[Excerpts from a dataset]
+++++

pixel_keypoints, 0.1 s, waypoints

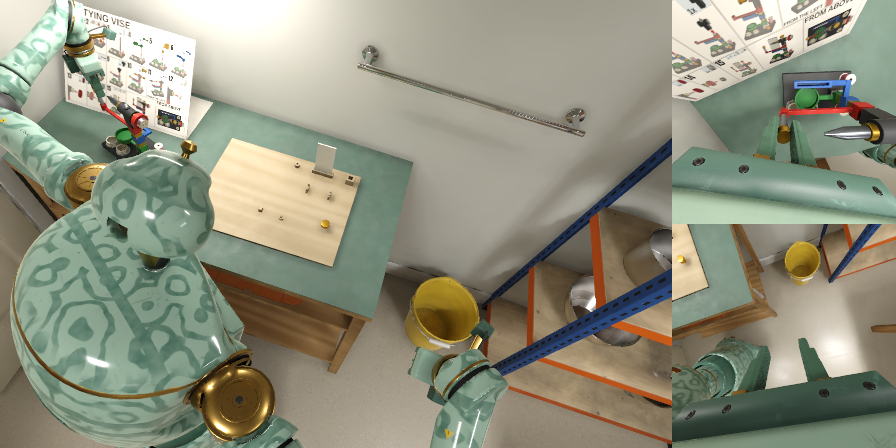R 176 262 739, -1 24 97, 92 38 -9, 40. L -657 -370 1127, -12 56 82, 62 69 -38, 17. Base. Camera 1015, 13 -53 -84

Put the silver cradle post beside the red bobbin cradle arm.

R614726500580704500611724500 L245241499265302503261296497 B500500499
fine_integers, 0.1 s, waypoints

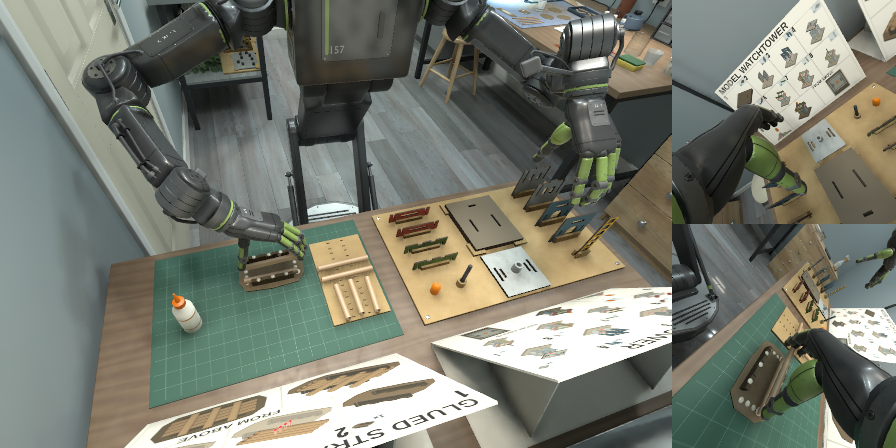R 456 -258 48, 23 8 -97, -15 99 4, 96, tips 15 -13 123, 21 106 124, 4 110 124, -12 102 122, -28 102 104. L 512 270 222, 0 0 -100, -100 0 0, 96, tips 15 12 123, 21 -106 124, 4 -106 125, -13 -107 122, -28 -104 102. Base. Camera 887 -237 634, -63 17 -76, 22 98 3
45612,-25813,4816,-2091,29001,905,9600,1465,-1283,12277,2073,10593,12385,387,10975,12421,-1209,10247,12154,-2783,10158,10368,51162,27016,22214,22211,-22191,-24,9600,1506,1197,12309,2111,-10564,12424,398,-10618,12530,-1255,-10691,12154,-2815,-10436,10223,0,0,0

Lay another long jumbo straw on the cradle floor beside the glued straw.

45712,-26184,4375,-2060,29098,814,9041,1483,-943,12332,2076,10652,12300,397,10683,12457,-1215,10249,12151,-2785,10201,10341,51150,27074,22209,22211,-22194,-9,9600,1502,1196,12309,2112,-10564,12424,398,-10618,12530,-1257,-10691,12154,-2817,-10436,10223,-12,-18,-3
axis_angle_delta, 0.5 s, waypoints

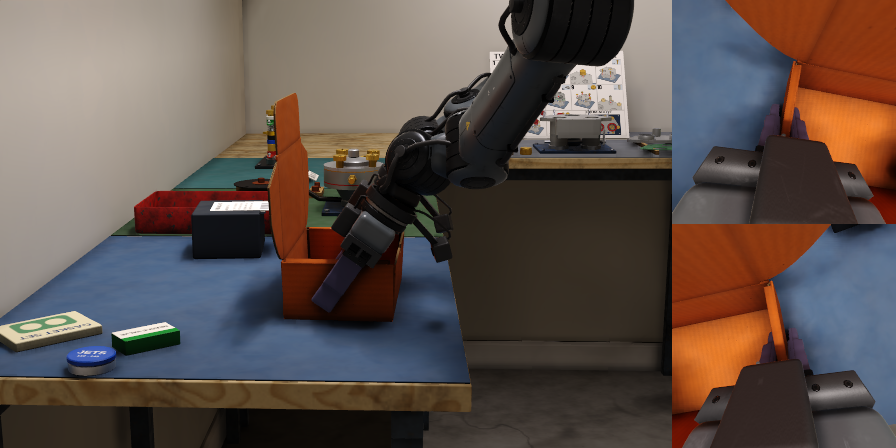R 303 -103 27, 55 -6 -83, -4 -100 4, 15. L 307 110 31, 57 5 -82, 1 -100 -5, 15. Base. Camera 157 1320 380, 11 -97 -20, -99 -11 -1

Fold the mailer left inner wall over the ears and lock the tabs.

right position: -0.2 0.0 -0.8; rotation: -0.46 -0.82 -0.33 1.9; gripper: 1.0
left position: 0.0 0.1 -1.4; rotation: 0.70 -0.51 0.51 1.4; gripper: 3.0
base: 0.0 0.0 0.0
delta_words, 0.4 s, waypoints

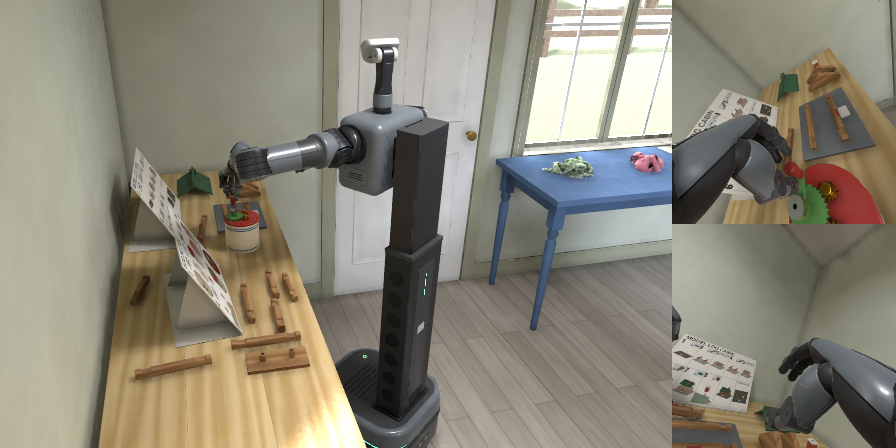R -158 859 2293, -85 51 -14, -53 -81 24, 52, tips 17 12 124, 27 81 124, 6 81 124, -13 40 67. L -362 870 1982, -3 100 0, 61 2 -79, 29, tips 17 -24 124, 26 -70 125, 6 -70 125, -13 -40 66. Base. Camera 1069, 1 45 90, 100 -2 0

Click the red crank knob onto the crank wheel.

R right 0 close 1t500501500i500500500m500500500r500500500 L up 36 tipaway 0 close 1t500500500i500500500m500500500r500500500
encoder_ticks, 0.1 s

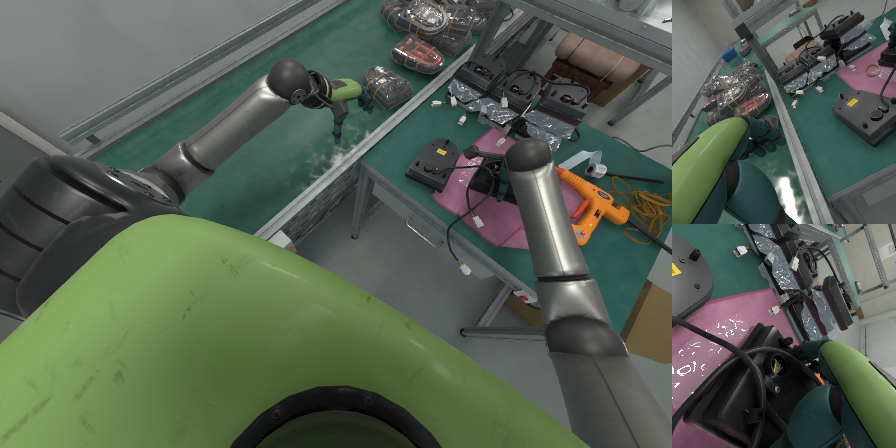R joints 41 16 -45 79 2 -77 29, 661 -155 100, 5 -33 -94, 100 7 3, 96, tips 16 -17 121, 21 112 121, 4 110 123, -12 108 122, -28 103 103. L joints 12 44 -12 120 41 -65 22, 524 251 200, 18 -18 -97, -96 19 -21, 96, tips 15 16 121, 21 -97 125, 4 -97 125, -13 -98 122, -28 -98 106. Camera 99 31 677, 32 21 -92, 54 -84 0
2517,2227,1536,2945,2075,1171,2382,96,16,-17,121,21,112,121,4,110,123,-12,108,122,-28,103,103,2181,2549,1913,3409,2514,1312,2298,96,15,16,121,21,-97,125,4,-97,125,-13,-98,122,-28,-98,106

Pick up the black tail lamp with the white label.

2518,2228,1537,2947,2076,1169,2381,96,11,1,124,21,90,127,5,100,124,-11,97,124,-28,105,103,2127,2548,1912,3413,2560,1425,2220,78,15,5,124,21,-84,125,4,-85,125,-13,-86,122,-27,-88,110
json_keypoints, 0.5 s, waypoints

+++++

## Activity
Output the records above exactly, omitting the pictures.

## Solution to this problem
pixel_keypoints, 0.1 s, waypoints

R 176 262 739, -1 24 97, 92 38 -9, 40. L -657 -370 1127, -12 56 82, 62 69 -38, 17. Base. Camera 1015, 13 -53 -84

Put the silver cradle post beside the red bobbin cradle arm.

R614726500580704500611724500 L245241499265302503261296497 B500500499
fine_integers, 0.1 s, waypoints

R 456 -258 48, 23 8 -97, -15 99 4, 96, tips 15 -13 123, 21 106 124, 4 110 124, -12 102 122, -28 102 104. L 512 270 222, 0 0 -100, -100 0 0, 96, tips 15 12 123, 21 -106 124, 4 -106 125, -13 -107 122, -28 -104 102. Base. Camera 887 -237 634, -63 17 -76, 22 98 3
45612,-25813,4816,-2091,29001,905,9600,1465,-1283,12277,2073,10593,12385,387,10975,12421,-1209,10247,12154,-2783,10158,10368,51162,27016,22214,22211,-22191,-24,9600,1506,1197,12309,2111,-10564,12424,398,-10618,12530,-1255,-10691,12154,-2815,-10436,10223,0,0,0

Lay another long jumbo straw on the cradle floor beside the glued straw.

45712,-26184,4375,-2060,29098,814,9041,1483,-943,12332,2076,10652,12300,397,10683,12457,-1215,10249,12151,-2785,10201,10341,51150,27074,22209,22211,-22194,-9,9600,1502,1196,12309,2112,-10564,12424,398,-10618,12530,-1257,-10691,12154,-2817,-10436,10223,-12,-18,-3
axis_angle_delta, 0.5 s, waypoints

R 303 -103 27, 55 -6 -83, -4 -100 4, 15. L 307 110 31, 57 5 -82, 1 -100 -5, 15. Base. Camera 157 1320 380, 11 -97 -20, -99 -11 -1

Fold the mailer left inner wall over the ears and lock the tabs.

right position: -0.2 0.0 -0.8; rotation: -0.46 -0.82 -0.33 1.9; gripper: 1.0
left position: 0.0 0.1 -1.4; rotation: 0.70 -0.51 0.51 1.4; gripper: 3.0
base: 0.0 0.0 0.0
delta_words, 0.4 s, waypoints

R -158 859 2293, -85 51 -14, -53 -81 24, 52, tips 17 12 124, 27 81 124, 6 81 124, -13 40 67. L -362 870 1982, -3 100 0, 61 2 -79, 29, tips 17 -24 124, 26 -70 125, 6 -70 125, -13 -40 66. Base. Camera 1069, 1 45 90, 100 -2 0

Click the red crank knob onto the crank wheel.

R right 0 close 1t500501500i500500500m500500500r500500500 L up 36 tipaway 0 close 1t500500500i500500500m500500500r500500500
encoder_ticks, 0.1 s

R joints 41 16 -45 79 2 -77 29, 661 -155 100, 5 -33 -94, 100 7 3, 96, tips 16 -17 121, 21 112 121, 4 110 123, -12 108 122, -28 103 103. L joints 12 44 -12 120 41 -65 22, 524 251 200, 18 -18 -97, -96 19 -21, 96, tips 15 16 121, 21 -97 125, 4 -97 125, -13 -98 122, -28 -98 106. Camera 99 31 677, 32 21 -92, 54 -84 0
2517,2227,1536,2945,2075,1171,2382,96,16,-17,121,21,112,121,4,110,123,-12,108,122,-28,103,103,2181,2549,1913,3409,2514,1312,2298,96,15,16,121,21,-97,125,4,-97,125,-13,-98,122,-28,-98,106

Pick up the black tail lamp with the white label.

2518,2228,1537,2947,2076,1169,2381,96,11,1,124,21,90,127,5,100,124,-11,97,124,-28,105,103,2127,2548,1912,3413,2560,1425,2220,78,15,5,124,21,-84,125,4,-85,125,-13,-86,122,-27,-88,110
json_keypoints, 0.5 s, waypoints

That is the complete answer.